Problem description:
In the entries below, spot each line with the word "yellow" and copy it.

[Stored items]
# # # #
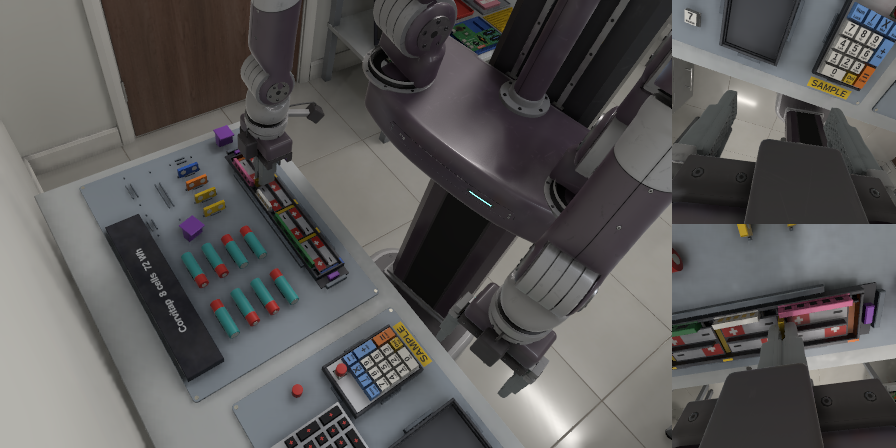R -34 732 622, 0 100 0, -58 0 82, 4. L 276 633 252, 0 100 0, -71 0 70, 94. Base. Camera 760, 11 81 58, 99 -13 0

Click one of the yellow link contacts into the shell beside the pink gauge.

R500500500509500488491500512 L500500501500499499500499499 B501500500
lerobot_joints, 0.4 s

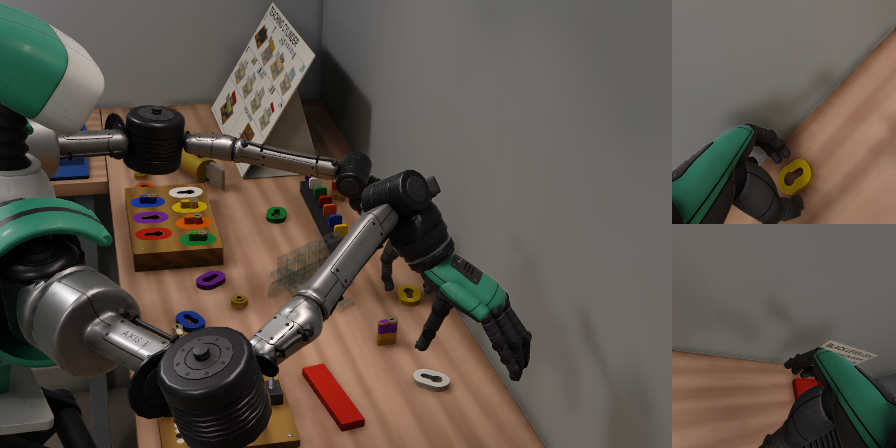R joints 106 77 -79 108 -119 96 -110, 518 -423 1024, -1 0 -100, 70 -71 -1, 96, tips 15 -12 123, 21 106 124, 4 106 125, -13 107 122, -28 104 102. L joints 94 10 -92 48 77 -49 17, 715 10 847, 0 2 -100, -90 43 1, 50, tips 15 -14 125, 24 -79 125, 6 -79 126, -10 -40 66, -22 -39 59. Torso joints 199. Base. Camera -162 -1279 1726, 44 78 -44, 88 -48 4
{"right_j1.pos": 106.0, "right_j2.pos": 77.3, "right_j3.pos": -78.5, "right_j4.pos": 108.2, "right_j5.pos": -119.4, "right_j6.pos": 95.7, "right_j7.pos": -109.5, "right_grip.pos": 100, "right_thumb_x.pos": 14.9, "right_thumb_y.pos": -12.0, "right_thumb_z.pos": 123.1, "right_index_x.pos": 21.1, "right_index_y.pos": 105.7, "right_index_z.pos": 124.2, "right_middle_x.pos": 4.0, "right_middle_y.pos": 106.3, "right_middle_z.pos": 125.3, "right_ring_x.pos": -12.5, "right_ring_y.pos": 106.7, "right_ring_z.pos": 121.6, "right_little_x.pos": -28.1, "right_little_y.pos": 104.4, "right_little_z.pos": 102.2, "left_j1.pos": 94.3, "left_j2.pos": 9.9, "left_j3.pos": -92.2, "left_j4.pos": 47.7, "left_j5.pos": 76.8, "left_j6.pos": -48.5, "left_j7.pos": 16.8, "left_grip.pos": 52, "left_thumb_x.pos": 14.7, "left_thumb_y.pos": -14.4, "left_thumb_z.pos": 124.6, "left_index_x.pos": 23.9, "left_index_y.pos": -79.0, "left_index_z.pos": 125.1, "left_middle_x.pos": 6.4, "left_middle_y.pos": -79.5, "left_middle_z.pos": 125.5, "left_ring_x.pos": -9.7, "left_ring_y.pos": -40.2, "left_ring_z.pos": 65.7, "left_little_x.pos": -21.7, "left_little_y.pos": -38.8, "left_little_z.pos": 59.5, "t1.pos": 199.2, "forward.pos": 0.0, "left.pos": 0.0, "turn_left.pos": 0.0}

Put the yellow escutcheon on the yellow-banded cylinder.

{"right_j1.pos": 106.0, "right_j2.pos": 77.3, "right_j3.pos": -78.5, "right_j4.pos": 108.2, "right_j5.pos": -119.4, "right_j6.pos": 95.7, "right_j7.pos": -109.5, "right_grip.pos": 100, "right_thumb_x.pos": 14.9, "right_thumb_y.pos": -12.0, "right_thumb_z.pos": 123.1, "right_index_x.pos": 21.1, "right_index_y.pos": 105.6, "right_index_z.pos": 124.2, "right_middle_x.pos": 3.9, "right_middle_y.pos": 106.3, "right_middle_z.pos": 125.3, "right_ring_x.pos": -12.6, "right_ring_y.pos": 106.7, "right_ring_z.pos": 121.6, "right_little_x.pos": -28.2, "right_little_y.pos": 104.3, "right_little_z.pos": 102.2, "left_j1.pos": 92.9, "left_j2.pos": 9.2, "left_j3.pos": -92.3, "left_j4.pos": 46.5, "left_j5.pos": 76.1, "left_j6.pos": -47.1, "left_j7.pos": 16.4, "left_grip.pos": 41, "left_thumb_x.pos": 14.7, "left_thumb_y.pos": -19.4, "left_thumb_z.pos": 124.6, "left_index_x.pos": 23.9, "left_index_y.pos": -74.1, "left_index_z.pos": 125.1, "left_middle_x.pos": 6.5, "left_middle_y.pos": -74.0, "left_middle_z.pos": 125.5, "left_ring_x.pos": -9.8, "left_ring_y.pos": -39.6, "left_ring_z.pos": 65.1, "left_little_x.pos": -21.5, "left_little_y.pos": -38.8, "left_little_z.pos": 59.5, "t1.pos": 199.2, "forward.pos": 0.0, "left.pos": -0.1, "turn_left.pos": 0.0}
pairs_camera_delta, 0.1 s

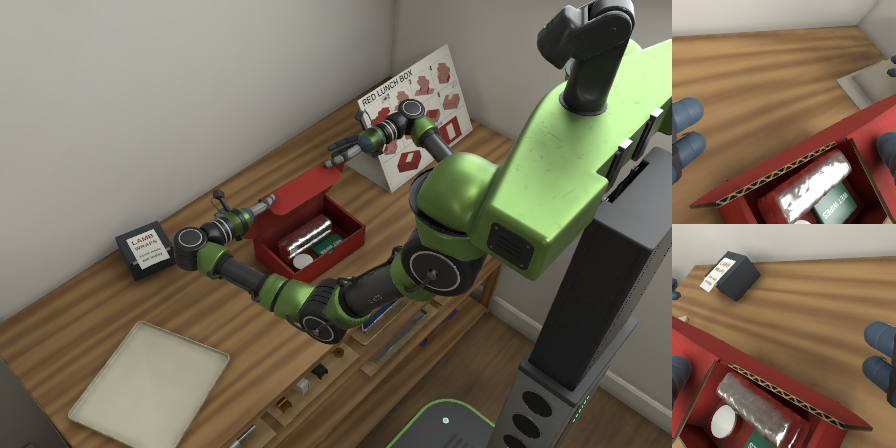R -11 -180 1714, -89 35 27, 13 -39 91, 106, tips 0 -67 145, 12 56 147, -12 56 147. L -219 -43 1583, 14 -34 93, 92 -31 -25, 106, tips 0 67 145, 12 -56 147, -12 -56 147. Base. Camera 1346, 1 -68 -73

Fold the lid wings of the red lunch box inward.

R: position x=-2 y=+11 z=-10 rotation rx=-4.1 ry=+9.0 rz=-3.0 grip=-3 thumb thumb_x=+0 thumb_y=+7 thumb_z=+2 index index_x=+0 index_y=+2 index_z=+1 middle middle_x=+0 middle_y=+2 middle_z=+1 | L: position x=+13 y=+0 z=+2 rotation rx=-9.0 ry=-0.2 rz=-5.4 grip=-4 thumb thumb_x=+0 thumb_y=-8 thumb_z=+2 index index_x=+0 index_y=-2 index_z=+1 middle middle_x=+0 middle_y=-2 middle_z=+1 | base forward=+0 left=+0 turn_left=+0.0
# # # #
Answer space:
Click one of the yellow link contacts into the shell beside the pink gauge.
Put the yellow escutcheon on the yellow-banded cylinder.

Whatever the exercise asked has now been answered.